Say What?

Because I used to buy ammo from CheaperThanDirt.com by the pallet, I ended up on their “Great Customer!” mailing list, which means I get bombarded with “deals” on a daily basis. (Seriously, CTD: you guys need to update your customer purchase history algorithms.)

Anyway, I used the word deals in quotes, because I just got this offer:

Wait wait wait: fifteen bucks for a small ammo can? The ones they used to throw in if you bought a case of ammo from them? I remember gun shows where the dealers had them stacked high and were trying to sell the things for $5 a pop. Most went home with them.  Hell, I used to give the damn things away at the range once I’d emptied them — a reasonably frequent occurrence — just so I wouldn’t have to schlep them home.

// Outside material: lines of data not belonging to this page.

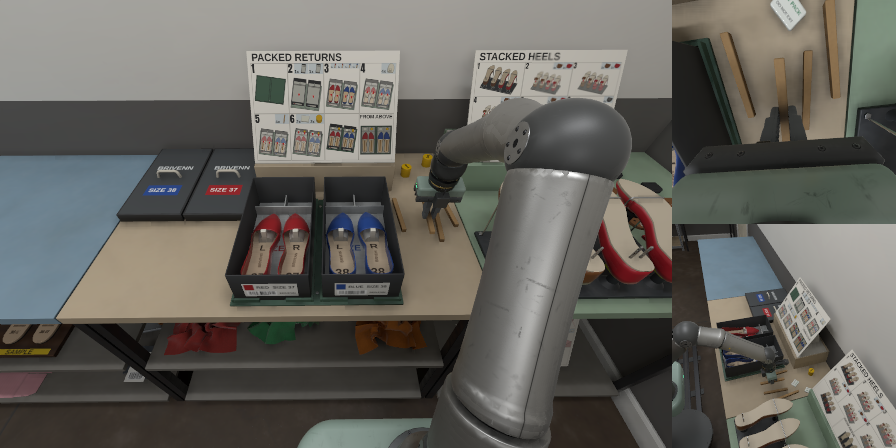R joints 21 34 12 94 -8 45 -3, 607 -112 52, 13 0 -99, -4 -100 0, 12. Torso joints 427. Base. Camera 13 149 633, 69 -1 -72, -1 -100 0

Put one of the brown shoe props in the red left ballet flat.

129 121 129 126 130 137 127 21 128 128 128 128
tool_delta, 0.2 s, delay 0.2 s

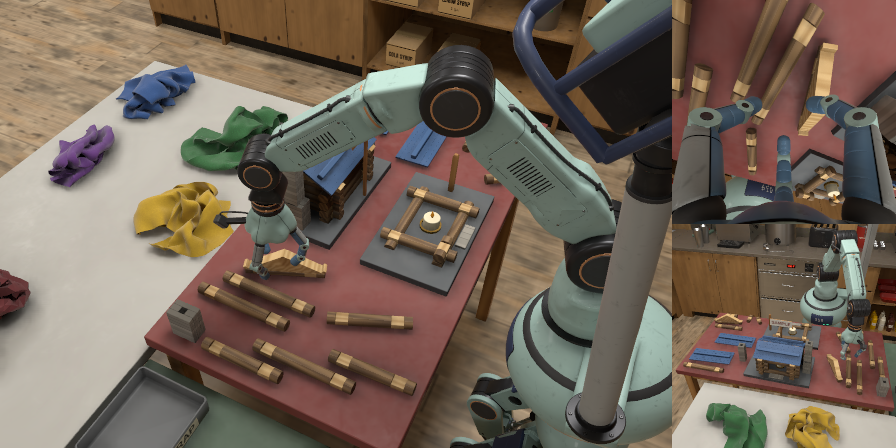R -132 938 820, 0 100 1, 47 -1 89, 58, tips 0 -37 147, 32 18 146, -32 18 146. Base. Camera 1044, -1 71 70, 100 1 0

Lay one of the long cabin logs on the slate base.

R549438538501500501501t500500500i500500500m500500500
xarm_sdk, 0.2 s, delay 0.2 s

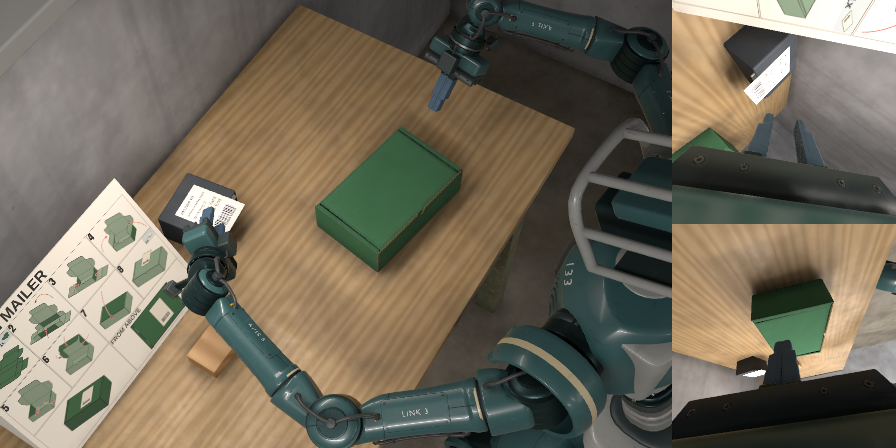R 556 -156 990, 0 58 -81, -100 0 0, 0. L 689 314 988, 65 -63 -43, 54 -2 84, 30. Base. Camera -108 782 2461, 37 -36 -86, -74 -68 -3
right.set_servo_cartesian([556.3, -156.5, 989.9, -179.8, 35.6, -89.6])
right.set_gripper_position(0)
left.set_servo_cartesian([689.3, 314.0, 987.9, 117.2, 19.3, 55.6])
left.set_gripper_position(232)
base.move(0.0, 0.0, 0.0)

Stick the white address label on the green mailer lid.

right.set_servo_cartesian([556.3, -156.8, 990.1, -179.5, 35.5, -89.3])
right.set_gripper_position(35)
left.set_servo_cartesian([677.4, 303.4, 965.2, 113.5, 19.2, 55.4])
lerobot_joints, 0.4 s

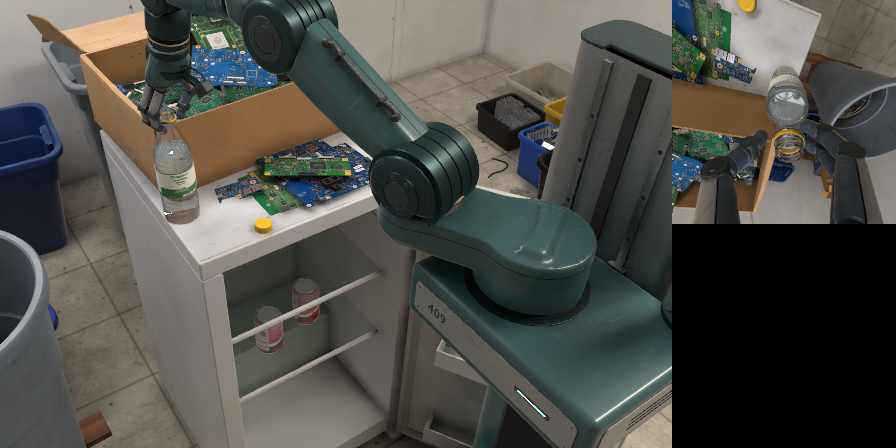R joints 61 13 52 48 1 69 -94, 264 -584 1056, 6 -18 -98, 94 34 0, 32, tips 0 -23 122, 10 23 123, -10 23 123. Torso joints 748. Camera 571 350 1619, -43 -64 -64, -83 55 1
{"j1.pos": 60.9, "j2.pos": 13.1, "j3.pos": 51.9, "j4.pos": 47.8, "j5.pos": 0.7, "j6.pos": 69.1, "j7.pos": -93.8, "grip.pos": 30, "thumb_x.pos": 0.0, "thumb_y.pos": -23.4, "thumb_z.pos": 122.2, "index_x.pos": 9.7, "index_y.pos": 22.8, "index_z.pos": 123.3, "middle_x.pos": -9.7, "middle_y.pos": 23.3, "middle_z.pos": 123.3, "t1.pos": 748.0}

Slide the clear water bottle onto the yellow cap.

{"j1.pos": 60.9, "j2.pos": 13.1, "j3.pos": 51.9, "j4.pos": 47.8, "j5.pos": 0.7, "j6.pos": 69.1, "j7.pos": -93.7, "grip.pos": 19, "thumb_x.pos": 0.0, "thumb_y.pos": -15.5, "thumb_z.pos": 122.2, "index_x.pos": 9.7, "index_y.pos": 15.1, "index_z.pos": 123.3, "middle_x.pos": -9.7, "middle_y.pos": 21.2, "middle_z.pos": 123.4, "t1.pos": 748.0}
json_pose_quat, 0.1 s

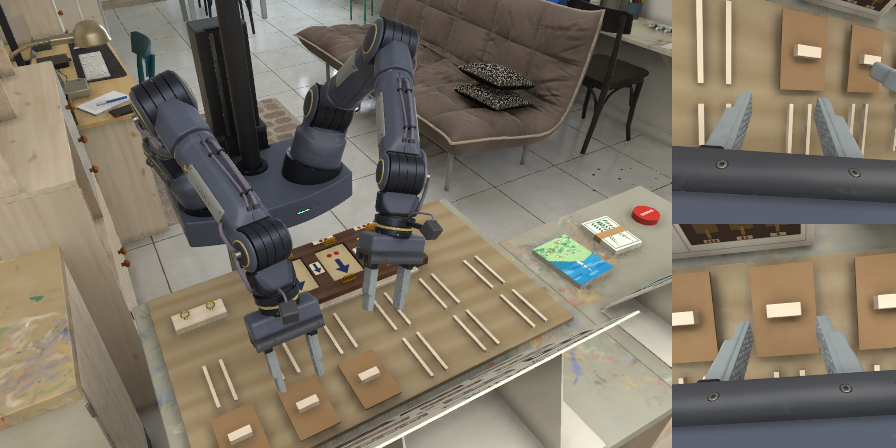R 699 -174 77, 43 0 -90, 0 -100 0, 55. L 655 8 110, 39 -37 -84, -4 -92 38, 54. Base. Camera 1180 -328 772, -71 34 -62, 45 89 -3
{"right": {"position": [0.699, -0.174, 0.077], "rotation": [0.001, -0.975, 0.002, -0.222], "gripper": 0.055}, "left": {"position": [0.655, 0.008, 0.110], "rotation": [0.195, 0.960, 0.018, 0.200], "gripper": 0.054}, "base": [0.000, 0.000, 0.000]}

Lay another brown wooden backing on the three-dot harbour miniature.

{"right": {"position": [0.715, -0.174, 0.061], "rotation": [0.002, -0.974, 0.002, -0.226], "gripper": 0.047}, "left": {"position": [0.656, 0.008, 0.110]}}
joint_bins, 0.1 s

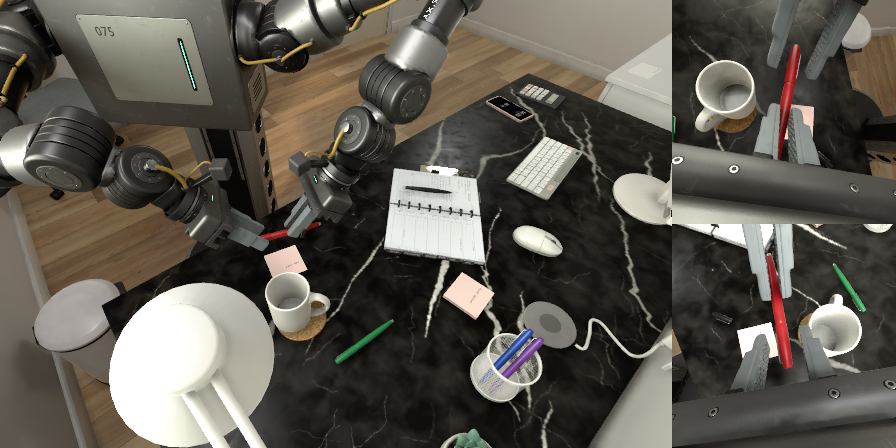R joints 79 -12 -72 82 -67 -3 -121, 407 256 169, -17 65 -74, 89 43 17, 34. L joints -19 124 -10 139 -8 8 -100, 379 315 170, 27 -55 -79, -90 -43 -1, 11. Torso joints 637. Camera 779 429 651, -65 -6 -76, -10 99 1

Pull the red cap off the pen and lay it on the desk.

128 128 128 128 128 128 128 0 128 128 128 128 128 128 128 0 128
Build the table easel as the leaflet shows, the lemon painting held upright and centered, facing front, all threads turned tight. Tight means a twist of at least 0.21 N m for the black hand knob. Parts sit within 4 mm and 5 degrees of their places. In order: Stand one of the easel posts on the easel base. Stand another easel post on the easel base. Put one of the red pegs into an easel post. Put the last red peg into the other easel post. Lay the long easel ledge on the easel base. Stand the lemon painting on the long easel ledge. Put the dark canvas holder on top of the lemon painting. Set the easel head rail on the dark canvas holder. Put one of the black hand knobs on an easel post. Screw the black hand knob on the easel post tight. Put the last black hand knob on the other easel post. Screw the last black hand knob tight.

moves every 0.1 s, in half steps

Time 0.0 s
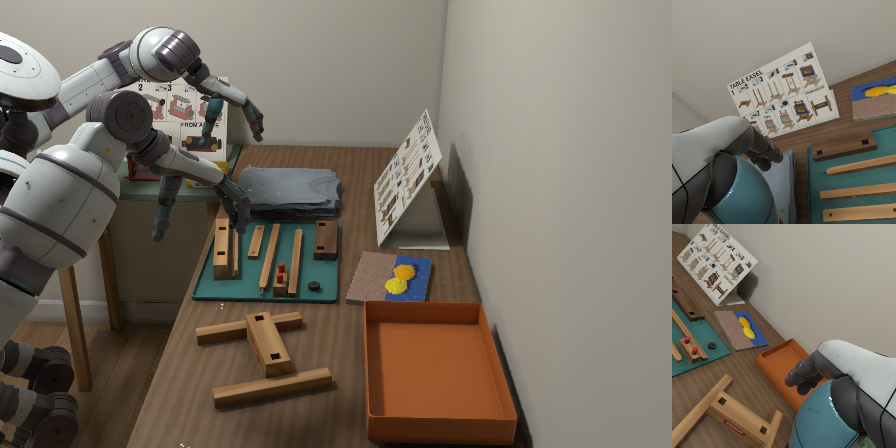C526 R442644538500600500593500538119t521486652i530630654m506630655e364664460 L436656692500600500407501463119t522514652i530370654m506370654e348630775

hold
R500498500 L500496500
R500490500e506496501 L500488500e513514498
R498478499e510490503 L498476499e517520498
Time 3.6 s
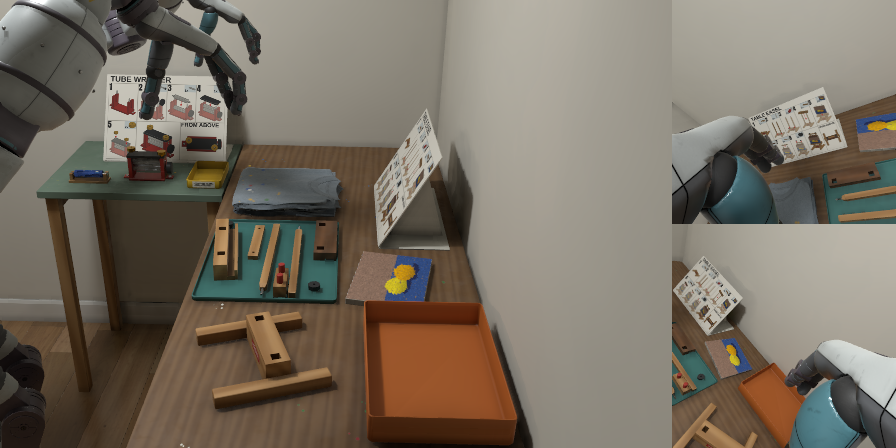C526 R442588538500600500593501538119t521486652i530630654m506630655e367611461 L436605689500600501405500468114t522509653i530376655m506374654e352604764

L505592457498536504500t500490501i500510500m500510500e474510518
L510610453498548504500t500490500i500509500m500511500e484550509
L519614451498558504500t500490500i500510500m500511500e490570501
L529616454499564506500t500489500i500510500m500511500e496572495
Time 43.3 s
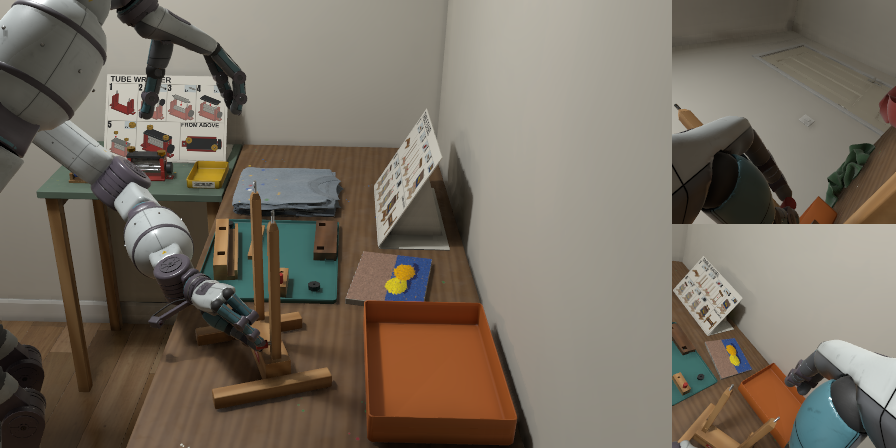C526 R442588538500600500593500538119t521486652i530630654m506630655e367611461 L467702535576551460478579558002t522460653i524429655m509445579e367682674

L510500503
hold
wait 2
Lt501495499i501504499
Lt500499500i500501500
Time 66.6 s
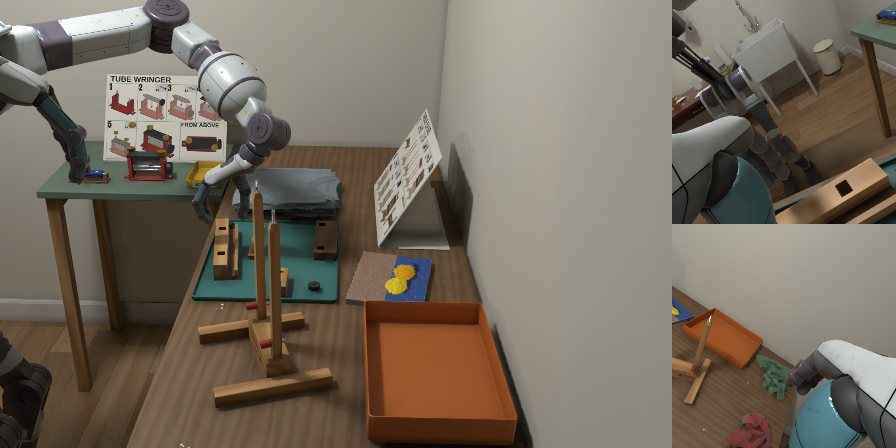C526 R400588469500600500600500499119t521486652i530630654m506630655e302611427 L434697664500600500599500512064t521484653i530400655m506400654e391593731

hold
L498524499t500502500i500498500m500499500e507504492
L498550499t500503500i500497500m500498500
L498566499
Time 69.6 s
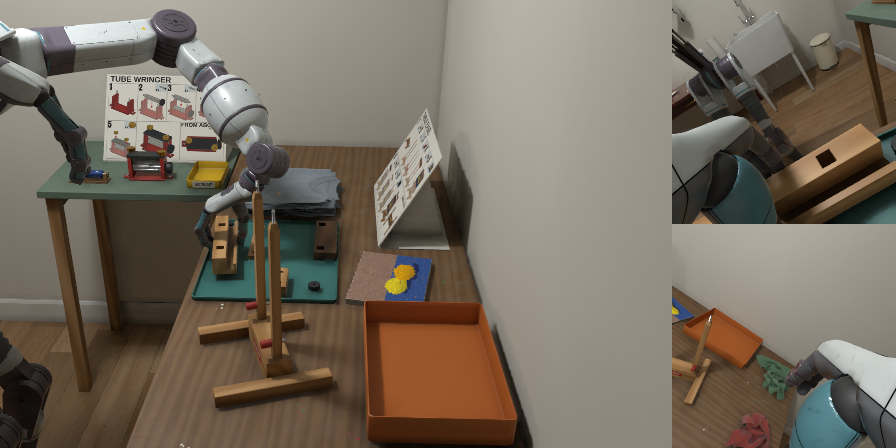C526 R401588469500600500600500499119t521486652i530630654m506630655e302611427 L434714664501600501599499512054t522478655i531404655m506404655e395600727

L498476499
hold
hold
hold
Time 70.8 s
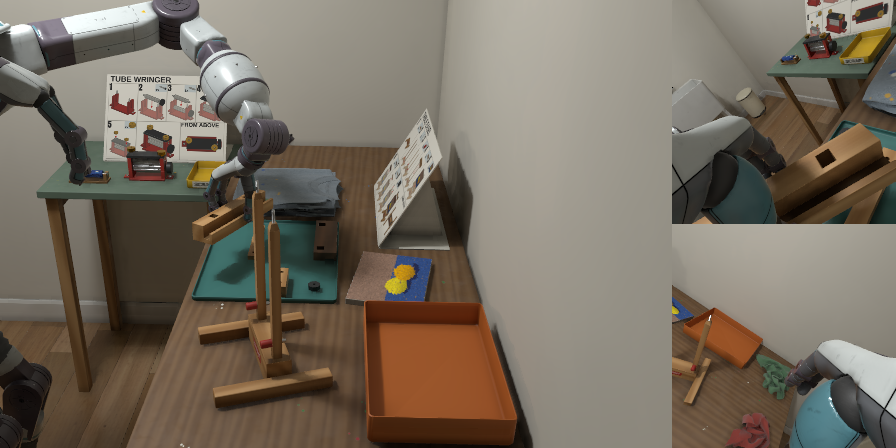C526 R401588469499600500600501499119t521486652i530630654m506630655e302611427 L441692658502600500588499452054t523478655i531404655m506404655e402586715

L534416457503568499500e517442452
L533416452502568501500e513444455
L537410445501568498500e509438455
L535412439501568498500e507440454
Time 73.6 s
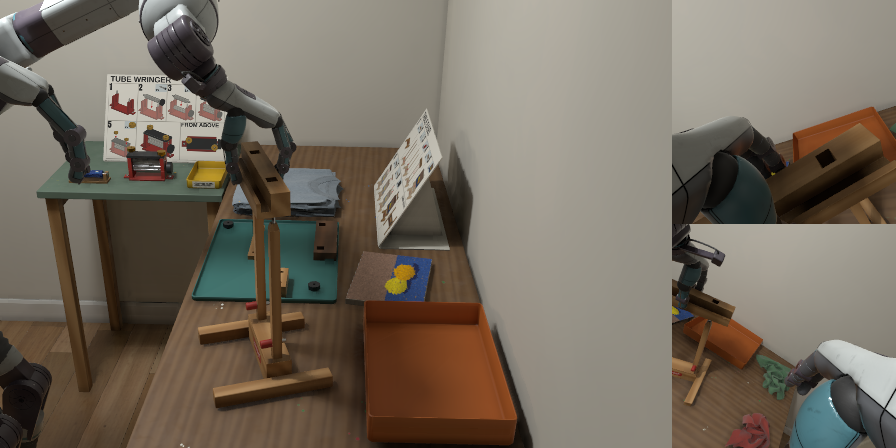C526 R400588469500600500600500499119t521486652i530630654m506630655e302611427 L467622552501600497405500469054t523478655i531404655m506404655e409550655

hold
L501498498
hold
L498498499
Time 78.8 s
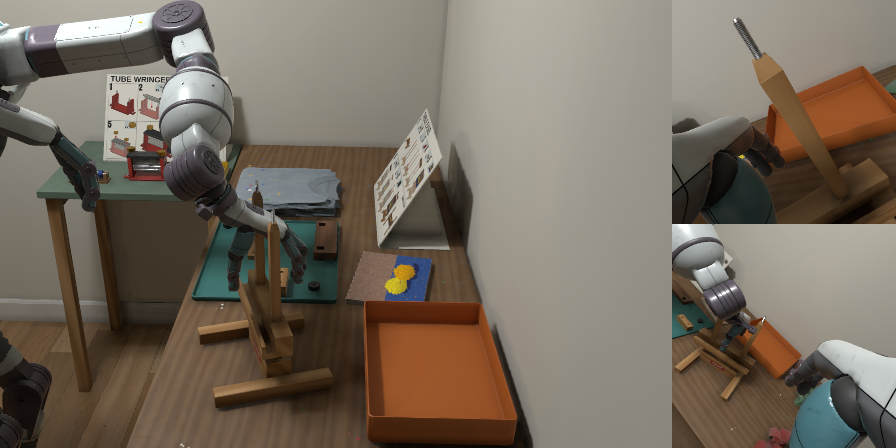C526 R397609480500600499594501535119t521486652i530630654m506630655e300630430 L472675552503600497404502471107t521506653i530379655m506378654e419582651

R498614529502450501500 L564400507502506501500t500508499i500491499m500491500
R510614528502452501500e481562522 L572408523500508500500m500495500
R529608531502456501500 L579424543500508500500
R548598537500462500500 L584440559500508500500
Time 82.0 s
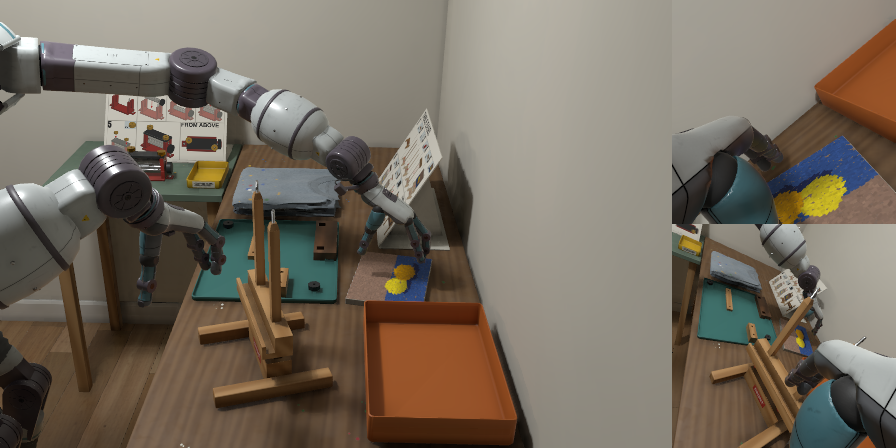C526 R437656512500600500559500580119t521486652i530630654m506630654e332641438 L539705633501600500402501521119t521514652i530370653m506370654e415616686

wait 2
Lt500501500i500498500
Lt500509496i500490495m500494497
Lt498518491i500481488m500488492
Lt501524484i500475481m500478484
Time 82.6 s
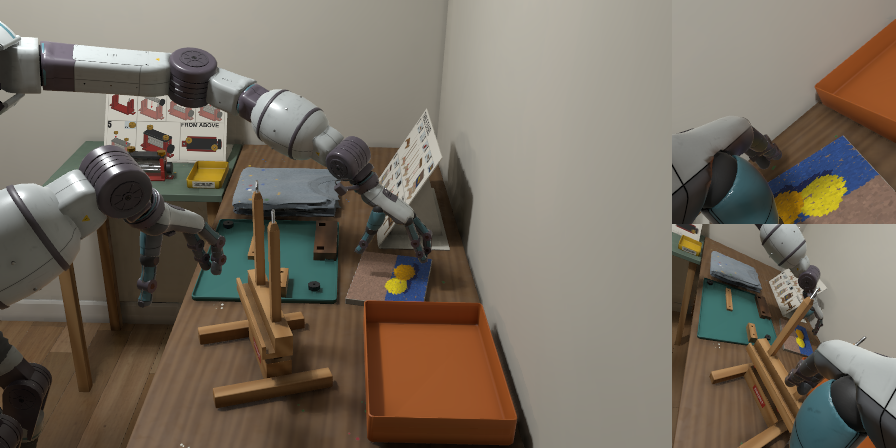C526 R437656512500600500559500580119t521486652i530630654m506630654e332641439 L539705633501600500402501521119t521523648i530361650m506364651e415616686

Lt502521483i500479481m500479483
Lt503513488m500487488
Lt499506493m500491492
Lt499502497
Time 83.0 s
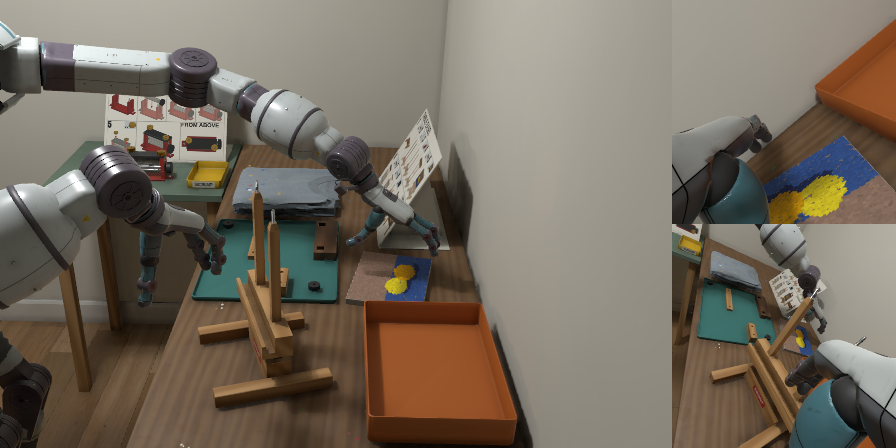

Gah. This is what happens when you disappear from polite society for a few years; you come back, and everything’s suddenly unaffordable. You never see stuff like this make it into the economists’ calculation of inflation and the rising cost of living…

5 comments

  1. The guys at CTD lost me forever after Sandy Hook – nearly immediately after it was on the news they cancelled a raft of outstanding orders and jacked their prices on nearly everything to stratospheric levels. A standard capacity pmag that sold for $14 a day previous was suddenly listed as $80.

    They’ll never get another cent from me.

    1. My comment to one of CTD’s sales people: “Dirt certainly seems to have become more expensive these days.”

    2. You are not alone. I went to the NRA show in Indy after Sandy Hook. CTD had two people at their booth. Midway had well over 50 lined up double-triple deep and blocking the aisle.

  2. Heh. At age 82, the whole world gives me sticker shock! 🙂 If TPTB are so wise and all-knowing, whatever happened to my nickel coffee? Cigars for 6, 8 and 15 cents? New cars for a couple of thousand bucks? In 1950 I gave $35 for a like-new Colt Woodsman 4″. In 1966 I bought a fairly nice house in a west Austin middle-class neighborhood for $13,500.

    I’ve always liked the opening line of Sabatini’s “Scaramouche”. For sure, the second part is spot-on.